Rotary Evaporator - 0.5L
Compact 0.5L rotary evaporator for small-scale solvent removal and sample concentration with variable rotation speed and temperature control up to 99°C.
| Automation Level | manual |
The Rotary Evaporator - 0.5L is a compact benchtop instrument designed for small-scale solvent evaporation and sample concentration applications. This budget-friendly rotovap employs vacuum distillation principles to enable gentle removal of solvents at reduced temperatures, making it suitable for heat-sensitive compounds and routine laboratory operations requiring precise evaporation control.
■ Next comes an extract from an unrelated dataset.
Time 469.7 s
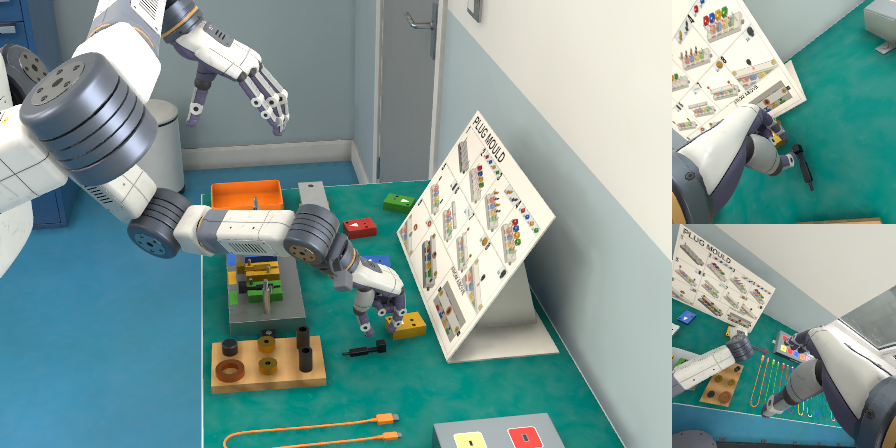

The system operates with rotation speeds from 0-120 RPM and achieves vacuum levels up to -0.098 MPa, providing controlled evaporation conditions for sample volumes up to 0.5L. The heating bath operates from room temperature to 99°C with 1 kW heating power, offering sufficient thermal input for most common organic solvents while maintaining gentle processing conditions.
How It Works
Rotary evaporation operates on the principle of reducing solvent boiling points through vacuum application while increasing surface area through flask rotation. The rotating motion creates a thin film of liquid on the flask walls, dramatically increasing the surface area available for evaporation compared to static distillation methods.
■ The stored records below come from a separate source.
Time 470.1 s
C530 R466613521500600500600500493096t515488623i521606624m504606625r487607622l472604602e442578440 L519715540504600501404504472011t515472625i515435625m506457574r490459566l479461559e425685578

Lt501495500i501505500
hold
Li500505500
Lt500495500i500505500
The combination of reduced pressure (up to -0.098 MPa vacuum) and controlled heating (RT to 99°C) allows solvents to evaporate at temperatures well below their atmospheric boiling points. This gentle process minimizes thermal decomposition of heat-sensitive compounds while enabling efficient solvent removal. The evaporated solvent is condensed in a cold trap and collected in the receiving flask, effectively concentrating the remaining sample.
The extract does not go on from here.